I ask Simon, the Book Master Guardian, where does he see the future of our books and what needs to happen.

“Reading is safeguarding, and a new generation and passion is key. We need a younger driven force, to create book environments, promoting physicality. Also, so much art is being created with old books; we really need to embrace their beauty. As a species, we are socially decreasing, and futuristically we will become an upper torso, without a need to leave the house. Evolution will adapt our design”.

So I ponder, on the deepness, and of how many words are in this safe house, and I collect some books for my poetry, my research, my ‘just because’, and I gather up a big block of beauties until my arms can’t stretch out any further, and even when the bag is full, I clock vintage Dylan Thomas covers that beg me to buy, and I agree with ease despite having DT for days back at HQ.

When I get home, and drool over my luscious loot, I notice a vintage Penguin, and despite age still boast outrageous orange, and I’m certain it’s familiar. Upon inspection I find my step fathers name in the corner of the cover. My Little House on the Prairie found its way back home, where it belongs. Simon had safeguarded my moment of decluttering madness.
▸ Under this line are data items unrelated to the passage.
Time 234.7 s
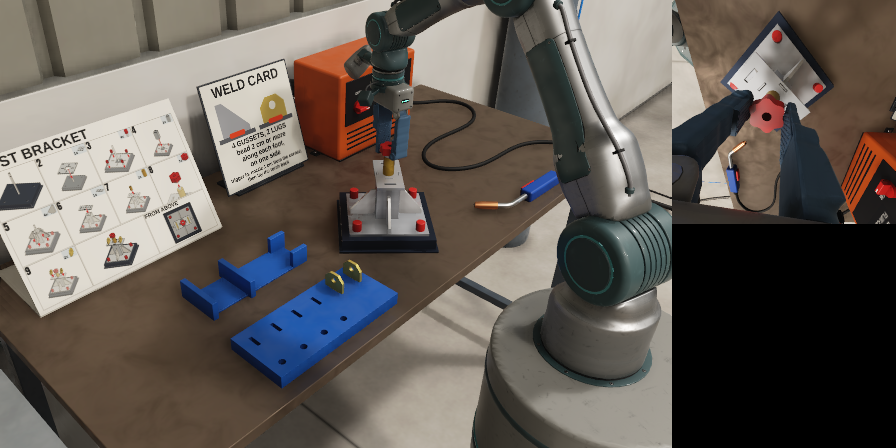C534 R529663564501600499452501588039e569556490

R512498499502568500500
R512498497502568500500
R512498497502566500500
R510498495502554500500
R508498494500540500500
Please safeguard yours.

 

Poems

How many words in this house?

Ghosts, spirits, Greek classics, magic

Takes my mind back to my roots, Auntie Phyllis cooking cabbage

The whole of our world wars replayed in comic

Beautiful battered skylines, both cosmic and clouded.
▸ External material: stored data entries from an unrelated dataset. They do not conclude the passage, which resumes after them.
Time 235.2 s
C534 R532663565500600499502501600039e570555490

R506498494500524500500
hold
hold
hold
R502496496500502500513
Legacy of Love, blocks, rows, banana boxes

Earthy colour, autumnal leaves, captains held captive

Left, right, up, down, side streets, secret passage

War, peace, strip trees, relentless romancing.
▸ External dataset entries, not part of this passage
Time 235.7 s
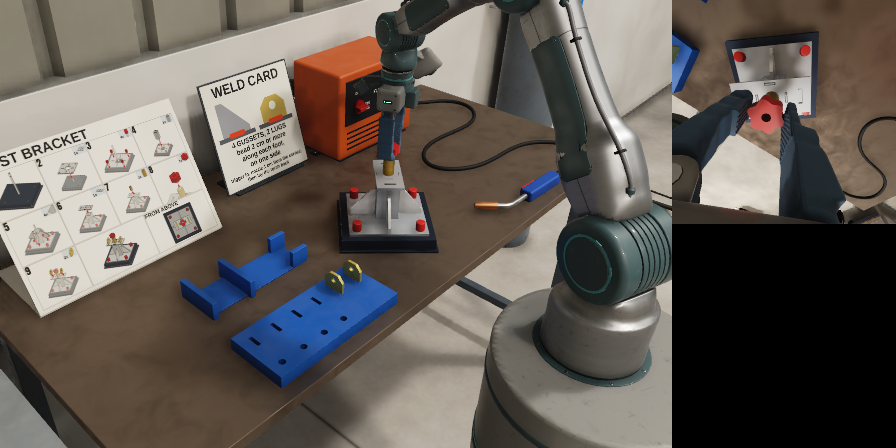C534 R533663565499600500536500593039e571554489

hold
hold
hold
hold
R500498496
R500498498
Safeguarded erotica, a maze laced in madness

My mind’s eye remains dry, help to bury the hatchet

Childs mind, curiously divine, nothing can match it

Lip licking liquorice, Mami dressed as Bertie Bassett.

Blue eyed boy and wide eyed girl like magpies for shinny wrapping

Woke up one day, amazed, how did this happen?

Good wives don’t cry, their smiles lie, perfect a pattern

The crying game has had its day, I do beg my pardon.
Penny Delights.

Pond life, infertility

Ghosts, spirits, good wives

The crying game, Greek classics

My mother’s house, city life

Murder a day, Bible

Sunflower, random acts

Wild cherry tree, doorstep twins

Sons and lovers, the ant’s guards

Shiny wrapping, snowy jazzies

Jelly beans, sherbet dips

Lollypops and smarties

Juicy cherries, sugared shrimps.
257.

The cognitive toolbox

In our parallel evolution

Ecological niches

Boosts our billions of neurons.

Instinct is quite different from learned intelligence

And the wild winds cement nostalgia

For ancestry, outside of me

Recalled for ritual

At this elephant graveyard

That pressurises participation

Using my cognitive toolbox

Grief, learning, mimicry

Compassion, memory

Emotion, PTSD

If you were me, then who would I be?
Untitled.

Hedge rows of readers that will never write

Has every writer read?

Disbelief driven by Willy’s plagiarism

In their literature ignorance he captured a market.

 

Our music commercially conceptualised

Our books remain personal

Writers’ personality disorders

Breathe life making musical.

 

I summon up new driving forces

Cutting keys for our youth

Mile high banana boxes

I hope they feast on the fruits.

 

My physicality giving gratitude

Indian insight for the sacrifice

Drug free pharmaceutical counter

I have just the book to change your life.